The Beach House of Death!
- Kelly M. Hudson
- Jul 11, 2020
- 2 min read
Emily (Liana Liberato) and Randall (Noah Le Gros), a pair of college sweethearts, decide to take a little vacation at a beach house that Randall’s father owns. It’s supposed to be a getaway for the two of them to work on their troubled relationship. Emily wants to go to graduate school but Randall has dropped out of college and wants to drift for a while. All of this gets further complicated when they find that an older couple is living at the beach house already, unbeknownst to Randall, with the okay of Randall’s estranged father. This becomes a bit awkward, but both parties agree to make the best of it and spend the first night grilling out and eating cannabis edibles and getting to know one another. What they don’t know, but will soon discover, is that some strange infection is creeping in from the sea waters outside of the beach house. The next morning, things start to go horribly wrong, and Emily finds herself in a terrifying situation, as those around her are infected and changing, becoming…something else. She goes on the run to try and get to safety, to reach help, only to find this contagion has spread much farther than she thought. Can she escape this deadly new reality or will it finally consume her?

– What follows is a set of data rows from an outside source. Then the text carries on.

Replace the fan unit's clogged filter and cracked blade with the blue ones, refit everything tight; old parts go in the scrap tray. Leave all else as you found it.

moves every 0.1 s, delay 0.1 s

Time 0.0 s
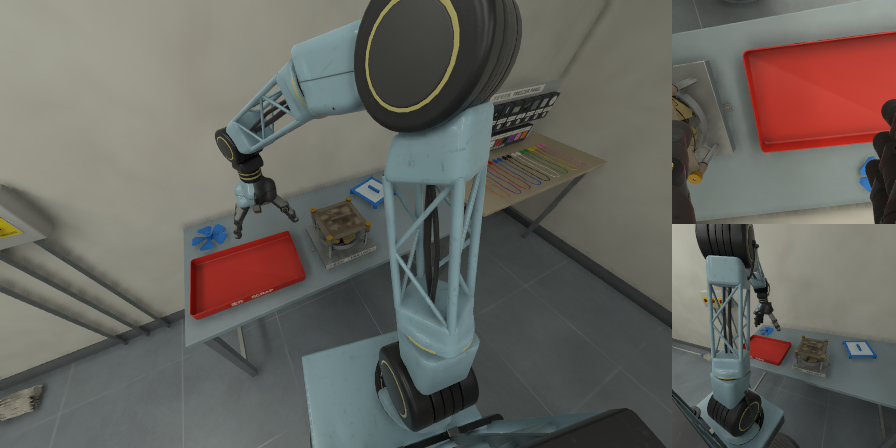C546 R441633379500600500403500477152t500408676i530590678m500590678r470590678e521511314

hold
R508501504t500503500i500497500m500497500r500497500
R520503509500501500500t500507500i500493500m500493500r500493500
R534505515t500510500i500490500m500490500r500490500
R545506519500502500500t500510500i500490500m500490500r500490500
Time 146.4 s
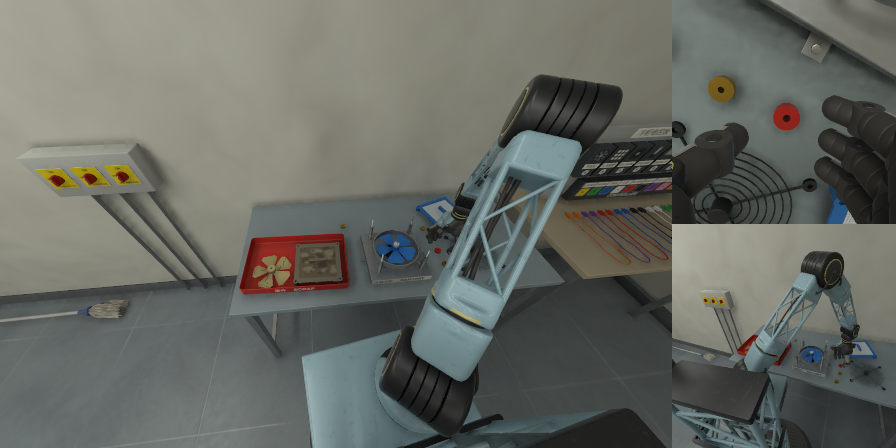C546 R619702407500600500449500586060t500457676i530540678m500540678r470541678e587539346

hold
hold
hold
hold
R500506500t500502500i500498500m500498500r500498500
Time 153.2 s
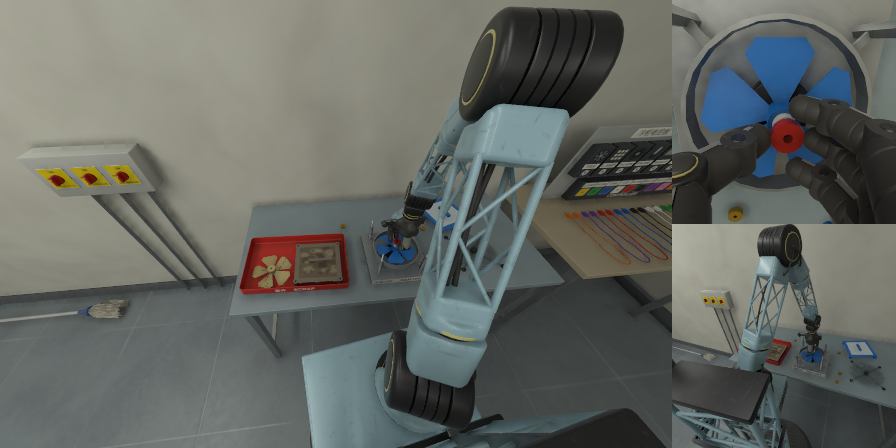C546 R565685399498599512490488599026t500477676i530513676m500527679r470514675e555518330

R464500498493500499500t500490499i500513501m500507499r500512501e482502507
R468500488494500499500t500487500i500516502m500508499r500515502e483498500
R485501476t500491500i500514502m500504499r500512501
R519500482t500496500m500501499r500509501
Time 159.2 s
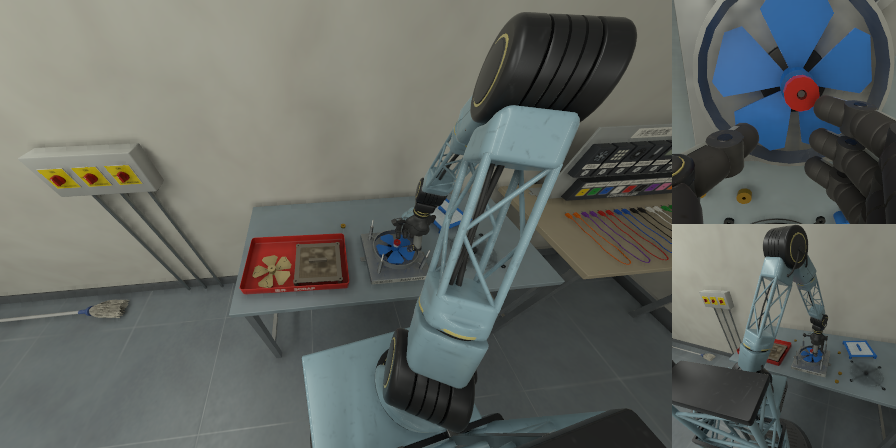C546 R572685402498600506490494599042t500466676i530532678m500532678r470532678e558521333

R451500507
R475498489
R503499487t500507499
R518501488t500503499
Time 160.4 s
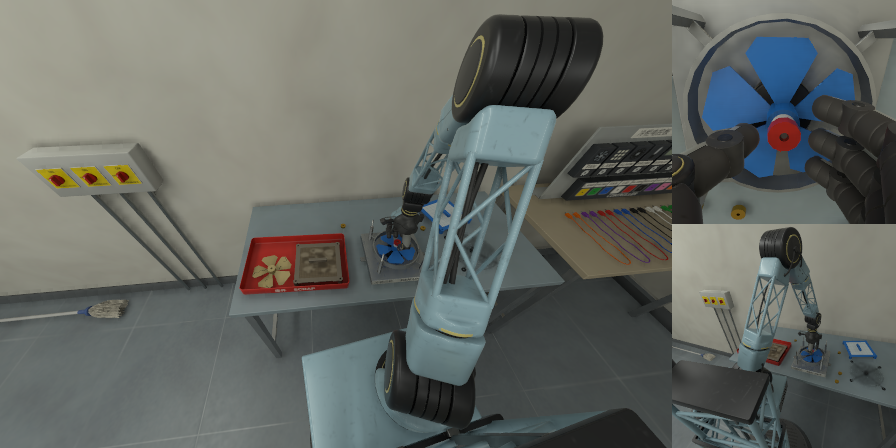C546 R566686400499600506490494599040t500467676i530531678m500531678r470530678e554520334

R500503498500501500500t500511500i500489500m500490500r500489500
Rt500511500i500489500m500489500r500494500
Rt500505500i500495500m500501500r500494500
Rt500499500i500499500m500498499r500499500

The Beach House is the kind of film that takes its time. That’s not to say that it’s boring in any way because it’s not. There is an uneasy dread that slowly creeps its way into the story and into the lives of the characters, soaking in bit by bit. Nothing is ever quite what it seems and each of the characters feel untrustworthy, even our main protagonist Emily. They’re all hiding something, or giving off the vibe that they’re hiding something, and all of their relations feel very superficial and distant. A gathering of a pair of couples becomes as uncomfortable as possibly with nary a monster or villain in sight. And then the real horror begins, about fifty minutes in, when these strange things wash ashore, and it just gets crazier from there. This is equal parts Body Horror mixed with Cosmic Horror, as the natural world around our characters is changing by the second, and Emily and the others are trying to keep up as best they can. Their humanity is tested to its limits, but it all seems so hopeless, especially when the very air they breathe appears to be infected with whatever it is that’s going on out there. Wonderfully paranoid, crushingly hopeless, The Beach House vibrates with terror, with horrors growing under the skin and in the mind, erupting forth and pushing humanity into a new phase of existence. Or is it? Maybe they’ve all just gone crazy from the infection.

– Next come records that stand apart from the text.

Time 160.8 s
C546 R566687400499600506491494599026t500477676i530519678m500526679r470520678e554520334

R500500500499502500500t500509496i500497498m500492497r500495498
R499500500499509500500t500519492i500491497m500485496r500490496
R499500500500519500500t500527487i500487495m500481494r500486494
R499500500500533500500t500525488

Highly recommended for those who love their visceral thrills mixed with a heady mindfuck, this new film by Jeffrey A. Brown is a real, terrifying experience. And in our Covid-19 reality, this might hit a little too close to home for some. Just be a little patient at the beginning, and soon you’ll be sucked into the mystery and the horror. After watching this, your next trip to the beach won’t be quite as much fun.